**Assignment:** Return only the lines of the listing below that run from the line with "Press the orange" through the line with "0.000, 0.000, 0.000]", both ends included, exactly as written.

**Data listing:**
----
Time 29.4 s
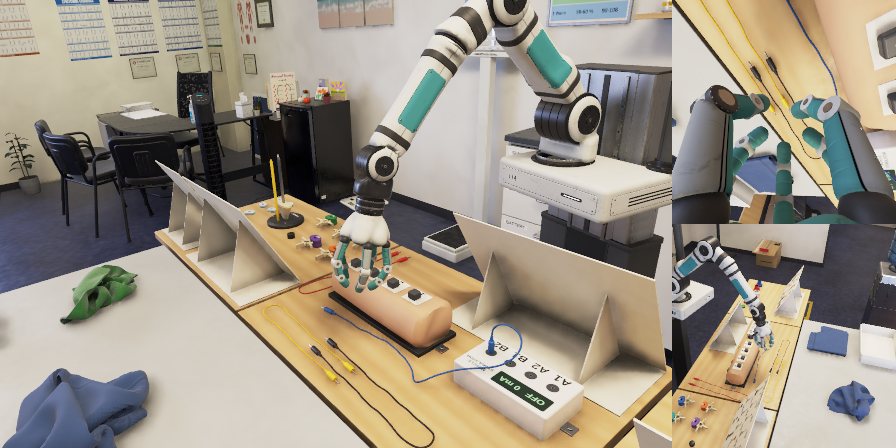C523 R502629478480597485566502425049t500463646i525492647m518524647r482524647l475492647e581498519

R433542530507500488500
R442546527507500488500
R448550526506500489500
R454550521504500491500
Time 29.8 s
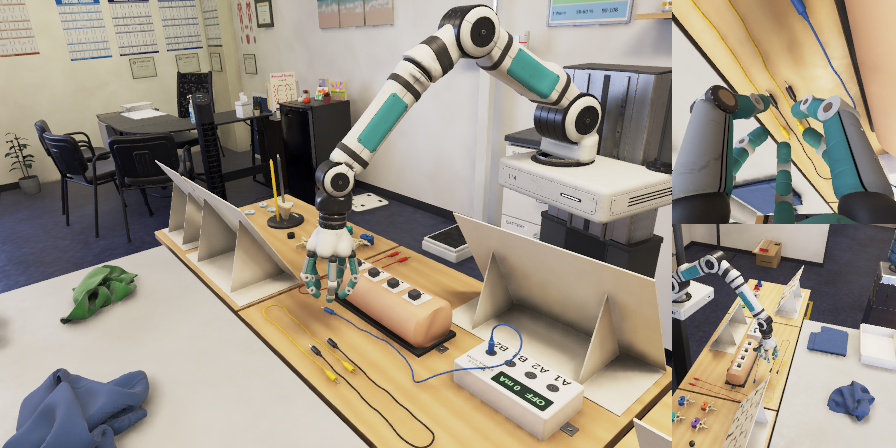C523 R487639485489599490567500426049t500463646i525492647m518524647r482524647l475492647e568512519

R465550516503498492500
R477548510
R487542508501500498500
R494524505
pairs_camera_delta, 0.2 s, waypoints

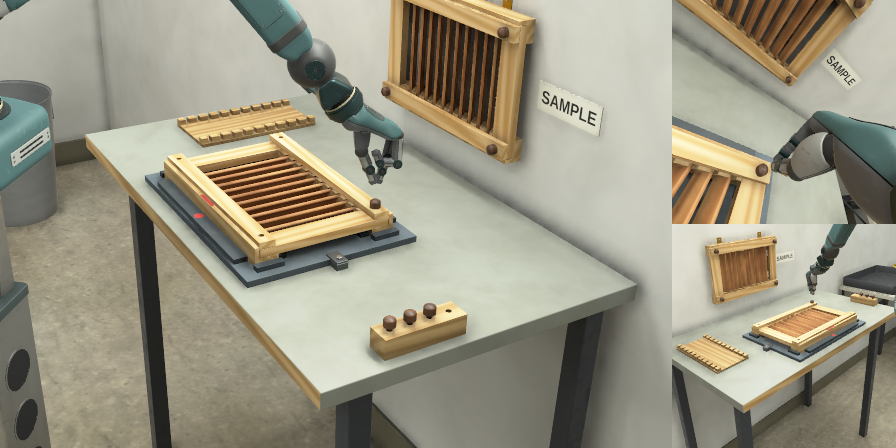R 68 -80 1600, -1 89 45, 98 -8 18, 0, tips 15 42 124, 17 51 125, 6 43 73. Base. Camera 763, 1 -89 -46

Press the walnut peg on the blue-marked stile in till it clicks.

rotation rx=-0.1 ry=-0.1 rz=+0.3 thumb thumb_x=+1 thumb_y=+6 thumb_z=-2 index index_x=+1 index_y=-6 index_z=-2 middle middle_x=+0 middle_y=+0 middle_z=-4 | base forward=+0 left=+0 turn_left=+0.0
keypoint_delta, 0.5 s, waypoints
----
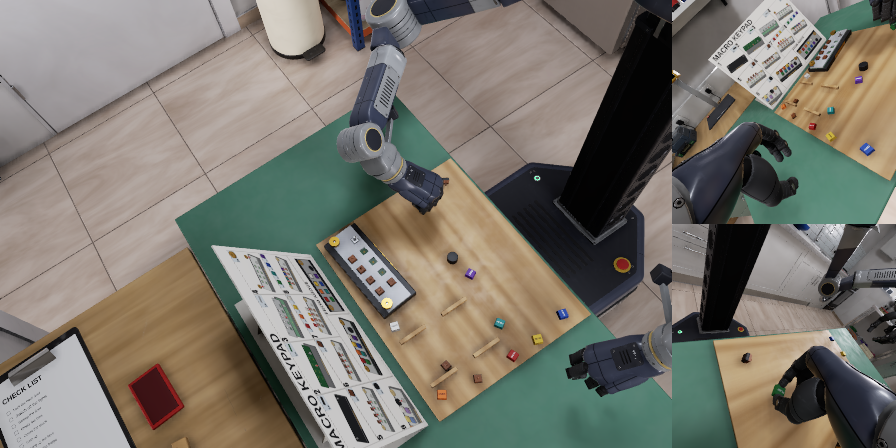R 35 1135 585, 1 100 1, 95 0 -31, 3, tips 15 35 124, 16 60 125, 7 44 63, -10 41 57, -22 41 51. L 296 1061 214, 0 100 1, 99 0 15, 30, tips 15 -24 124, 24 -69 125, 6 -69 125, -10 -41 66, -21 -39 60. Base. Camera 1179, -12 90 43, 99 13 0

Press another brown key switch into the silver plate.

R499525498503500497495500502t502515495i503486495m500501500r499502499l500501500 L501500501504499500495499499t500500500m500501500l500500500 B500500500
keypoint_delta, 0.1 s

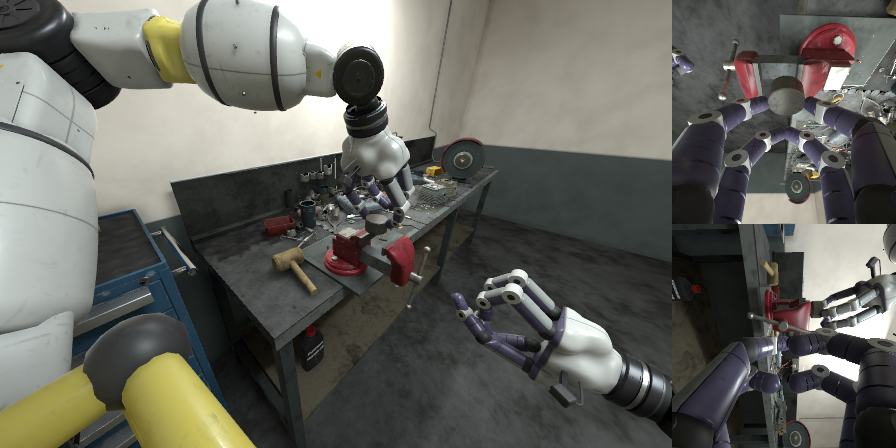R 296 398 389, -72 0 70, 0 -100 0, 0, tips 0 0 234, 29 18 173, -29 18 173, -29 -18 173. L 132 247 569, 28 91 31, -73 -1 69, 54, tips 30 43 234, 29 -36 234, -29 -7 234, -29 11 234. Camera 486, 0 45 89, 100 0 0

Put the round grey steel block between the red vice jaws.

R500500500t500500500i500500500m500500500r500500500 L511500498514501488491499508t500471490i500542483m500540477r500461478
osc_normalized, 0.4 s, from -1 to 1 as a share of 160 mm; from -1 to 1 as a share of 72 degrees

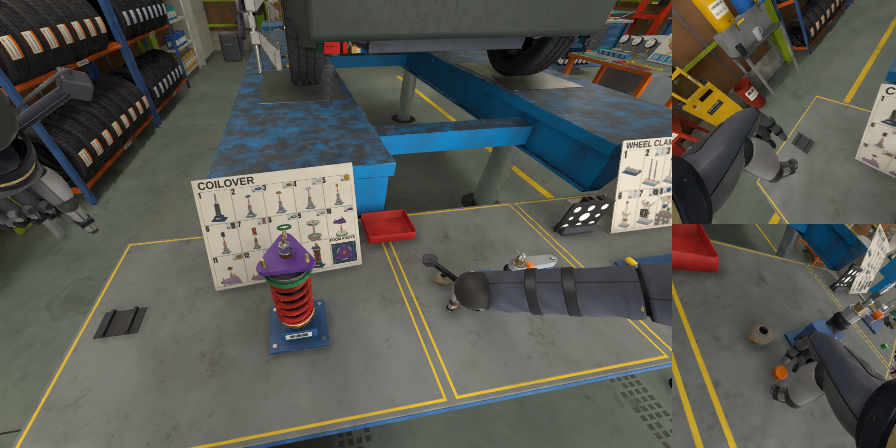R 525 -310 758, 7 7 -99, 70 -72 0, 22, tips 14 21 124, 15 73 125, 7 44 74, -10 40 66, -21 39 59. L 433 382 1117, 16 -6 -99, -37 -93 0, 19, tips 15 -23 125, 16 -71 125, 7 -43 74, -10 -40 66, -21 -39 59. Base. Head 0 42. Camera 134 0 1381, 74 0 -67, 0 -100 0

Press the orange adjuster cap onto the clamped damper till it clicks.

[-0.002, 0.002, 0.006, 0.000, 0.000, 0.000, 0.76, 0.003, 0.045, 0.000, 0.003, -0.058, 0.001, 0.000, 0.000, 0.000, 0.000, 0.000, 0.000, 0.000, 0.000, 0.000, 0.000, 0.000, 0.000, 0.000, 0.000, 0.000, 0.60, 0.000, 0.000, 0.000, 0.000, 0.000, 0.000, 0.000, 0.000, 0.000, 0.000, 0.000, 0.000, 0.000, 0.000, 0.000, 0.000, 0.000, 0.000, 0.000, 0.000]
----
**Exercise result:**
Press the orange adjuster cap onto the clamped damper till it clicks.

[-0.002, 0.002, 0.006, 0.000, 0.000, 0.000, 0.76, 0.003, 0.045, 0.000, 0.003, -0.058, 0.001, 0.000, 0.000, 0.000, 0.000, 0.000, 0.000, 0.000, 0.000, 0.000, 0.000, 0.000, 0.000, 0.000, 0.000, 0.000, 0.60, 0.000, 0.000, 0.000, 0.000, 0.000, 0.000, 0.000, 0.000, 0.000, 0.000, 0.000, 0.000, 0.000, 0.000, 0.000, 0.000, 0.000, 0.000, 0.000, 0.000]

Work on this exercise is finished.